I'm struggling with this a bit. Is the logging config intended to be per-app or Serve-wide? Should the global logging config be a separate parameter?

The logging config can be set globally and overridden per-app

In this case, it should be empty

JoshKarpel · 2024-12-16T20:49:43Z

python/ray/serve/_private/application_state.py

-        if writeahead_checkpoints is not None:
-            application_state_info.update(writeahead_checkpoints)


I removed the writeahead_checkpoints functionality after discussing with @edoakes - it sounds this is vestigial from when the Controller was much more async, and there's no functional reason to do it now (the checkpoint can happen after setting the target state, as long as no changes are made to the Ray cluster between them).

Signed-off-by: Josh Karpel <[email protected]>

JoshKarpel · 2024-12-18T15:39:30Z

Ready for a first look - I've left some questions in comments that need some spicier decisions made!

JoshKarpel · 2024-12-18T15:41:21Z

python/ray/serve/_private/build_app.py

+    route_prefix: Optional[str]
+    logging_config: Optional[LoggingConfig]


These are now part of the BuiltApplication to make it easier to group things up without adding an extra intermediate data structure (that would presumably have a BuiltApplication + route_prefix + logging_config).

edoakes · 2024-12-20T22:56:23Z

python/ray/serve/api.py

+    )[0]
+
+
+@PublicAPI(stability="beta")


Let's make this a DeveloperAPI -- I'm not comfortable maintaining it as a public API with the regular guarantees on stability (yet)

Oo, didn't realize that was a thing, can do!

edoakes · 2024-12-20T22:56:46Z

python/ray/serve/api.py

+    wait_for_ingress_deployment_creation: bool = True,
+    wait_for_applications_running: bool = True,


are these options necessary for your usage?

They're a dramatic speedup for us because otherwise the client would be waiting for the controller to actually create actors/those actors to be ready, which we check for separately on each of our control loop cycles. Not needing to wait means we can turn around and submit the next group of targets immediately instead of waiting for the next Serve Controller cycle (which is especially slow for us because we've had to increase the loop interval to give the controller more time to respond to requests, though we might be able to undo that with #48807 and https://github.com/ray-project/ray/pull/45957/files).

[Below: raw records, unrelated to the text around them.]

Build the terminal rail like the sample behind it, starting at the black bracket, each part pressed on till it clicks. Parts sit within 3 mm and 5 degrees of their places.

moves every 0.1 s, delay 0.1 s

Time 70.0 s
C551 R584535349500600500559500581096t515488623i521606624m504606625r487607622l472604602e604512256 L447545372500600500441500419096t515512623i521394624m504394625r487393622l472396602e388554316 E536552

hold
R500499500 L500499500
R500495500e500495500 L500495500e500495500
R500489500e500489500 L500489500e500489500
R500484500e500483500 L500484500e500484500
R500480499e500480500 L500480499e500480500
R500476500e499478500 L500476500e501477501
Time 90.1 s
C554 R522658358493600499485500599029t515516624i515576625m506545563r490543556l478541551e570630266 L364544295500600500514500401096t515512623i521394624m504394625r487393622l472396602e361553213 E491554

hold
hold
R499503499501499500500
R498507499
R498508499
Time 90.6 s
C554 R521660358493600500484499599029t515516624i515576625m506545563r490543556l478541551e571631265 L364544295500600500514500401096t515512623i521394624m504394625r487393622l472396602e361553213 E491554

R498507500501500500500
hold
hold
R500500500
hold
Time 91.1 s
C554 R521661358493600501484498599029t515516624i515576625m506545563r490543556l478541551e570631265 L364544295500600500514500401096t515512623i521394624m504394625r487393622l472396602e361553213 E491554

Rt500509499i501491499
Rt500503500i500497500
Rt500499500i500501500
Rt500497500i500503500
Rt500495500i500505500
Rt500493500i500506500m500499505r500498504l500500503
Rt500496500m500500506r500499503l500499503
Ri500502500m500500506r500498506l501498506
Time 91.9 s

edoakes · 2024-12-20T22:56:59Z

python/ray/serve/tests/unit/test_deployment_state.py

+    # In real code this checkpoint would be done by the caller of .deploy()
+    dsm.save_checkpoint()


why's this needed?

Without this, no one actually saves the checkpoint that https://github.com/ray-project/ray/pull/49168/files#diff-41218c5a0b704f1be5080d99a1c21c89c421e12d28df768be56588ee7a53544dR2738 would try to use - with this PR, dsm.update() does not implicitly save a checkpoint; whoever is calling DeploymentStateManager.update() is responsible for that.

Signed-off-by: Josh Karpel <[email protected]>

JoshKarpel · 2025-01-14T18:15:48Z

@zcin @edoakes this could use another round of review when you get a chance 🙇🏻

zcin

Overall LGTM!

zcin · 2025-01-14T19:57:43Z

python/ray/serve/_private/controller.py

+                self.application_state_manager.save_checkpoint()
+                # ApplicationStateManager.update() can also mutate the
+                # DeploymentStateManager so we need to checkpoint that as well
+                self.deployment_state_manager.save_checkpoint()


Why do we need to save deployment_state_manager checkpoint twice?

This is re: https://github.com/ray-project/ray/pull/49168/files#diff-1b8f248dbc32098673b5329a85021c686d9e5f03b05c145c9354988280bf491fR404 ?

My thinking was that it's still best to checkpoint as soon as possible after making a batch of changes - but I'd be fine with moving these two checkpoints down to here-ish https://github.com/ray-project/ray/pull/49168/files#diff-1b8f248dbc32098673b5329a85021c686d9e5f03b05c145c9354988280bf491fR435 , after both update steps are complete.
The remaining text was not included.